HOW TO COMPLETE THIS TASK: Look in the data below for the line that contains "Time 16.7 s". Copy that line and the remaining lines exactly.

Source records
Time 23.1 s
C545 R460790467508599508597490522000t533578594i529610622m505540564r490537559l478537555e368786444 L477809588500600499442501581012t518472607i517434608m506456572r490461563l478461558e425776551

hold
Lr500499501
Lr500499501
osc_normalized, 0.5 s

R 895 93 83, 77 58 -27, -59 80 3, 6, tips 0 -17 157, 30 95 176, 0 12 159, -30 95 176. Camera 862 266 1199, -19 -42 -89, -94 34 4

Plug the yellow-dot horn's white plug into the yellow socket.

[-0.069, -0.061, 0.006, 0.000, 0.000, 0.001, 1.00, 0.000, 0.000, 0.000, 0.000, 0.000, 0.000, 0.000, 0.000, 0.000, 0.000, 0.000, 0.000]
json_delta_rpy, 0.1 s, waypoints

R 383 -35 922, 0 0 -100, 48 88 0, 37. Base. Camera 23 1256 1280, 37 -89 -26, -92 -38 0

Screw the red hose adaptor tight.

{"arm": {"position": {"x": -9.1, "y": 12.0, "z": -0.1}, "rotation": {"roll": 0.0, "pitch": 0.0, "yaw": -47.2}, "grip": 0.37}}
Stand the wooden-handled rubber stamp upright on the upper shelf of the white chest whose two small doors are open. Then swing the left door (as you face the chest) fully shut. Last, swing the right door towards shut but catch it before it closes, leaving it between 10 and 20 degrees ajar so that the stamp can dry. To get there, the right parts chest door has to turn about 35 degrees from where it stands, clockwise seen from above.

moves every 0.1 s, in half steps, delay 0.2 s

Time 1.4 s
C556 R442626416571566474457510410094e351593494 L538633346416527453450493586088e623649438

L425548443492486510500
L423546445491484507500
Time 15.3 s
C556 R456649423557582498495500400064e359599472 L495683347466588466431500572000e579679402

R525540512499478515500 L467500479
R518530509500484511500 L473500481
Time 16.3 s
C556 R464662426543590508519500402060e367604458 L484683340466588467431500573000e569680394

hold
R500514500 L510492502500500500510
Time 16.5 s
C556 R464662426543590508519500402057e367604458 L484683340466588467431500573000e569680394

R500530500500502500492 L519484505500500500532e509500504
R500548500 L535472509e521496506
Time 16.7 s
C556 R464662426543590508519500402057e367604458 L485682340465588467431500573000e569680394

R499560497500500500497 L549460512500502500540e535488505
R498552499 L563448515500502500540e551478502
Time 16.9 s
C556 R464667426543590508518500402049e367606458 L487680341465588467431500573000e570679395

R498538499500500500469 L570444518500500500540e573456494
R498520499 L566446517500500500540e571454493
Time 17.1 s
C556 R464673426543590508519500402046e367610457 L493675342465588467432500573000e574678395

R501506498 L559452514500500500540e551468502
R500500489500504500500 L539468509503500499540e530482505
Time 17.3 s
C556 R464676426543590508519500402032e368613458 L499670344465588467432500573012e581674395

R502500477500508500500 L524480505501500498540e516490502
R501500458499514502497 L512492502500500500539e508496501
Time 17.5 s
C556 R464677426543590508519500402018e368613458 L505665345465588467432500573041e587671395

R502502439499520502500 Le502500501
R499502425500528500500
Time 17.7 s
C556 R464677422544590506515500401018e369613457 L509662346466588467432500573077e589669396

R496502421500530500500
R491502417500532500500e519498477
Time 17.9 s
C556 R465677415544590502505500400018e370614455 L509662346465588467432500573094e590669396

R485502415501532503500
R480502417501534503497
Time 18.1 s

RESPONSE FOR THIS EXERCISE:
Time 16.7 s
C556 R464662426543590508519500402057e367604458 L485682340465588467431500573000e569680394

R499560497500500500497 L549460512500502500540e535488505
R498552499 L563448515500502500540e551478502
Time 16.9 s
C556 R464667426543590508518500402049e367606458 L487680341465588467431500573000e570679395

R498538499500500500469 L570444518500500500540e573456494
R498520499 L566446517500500500540e571454493
Time 17.1 s
C556 R464673426543590508519500402046e367610457 L493675342465588467432500573000e574678395

R501506498 L559452514500500500540e551468502
R500500489500504500500 L539468509503500499540e530482505
Time 17.3 s
C556 R464676426543590508519500402032e368613458 L499670344465588467432500573012e581674395

R502500477500508500500 L524480505501500498540e516490502
R501500458499514502497 L512492502500500500539e508496501
Time 17.5 s
C556 R464677426543590508519500402018e368613458 L505665345465588467432500573041e587671395

R502502439499520502500 Le502500501
R499502425500528500500
Time 17.7 s
C556 R464677422544590506515500401018e369613457 L509662346466588467432500573077e589669396

R496502421500530500500
R491502417500532500500e519498477
Time 17.9 s
C556 R465677415544590502505500400018e370614455 L509662346465588467432500573094e590669396

R485502415501532503500
R480502417501534503497
Time 18.1 s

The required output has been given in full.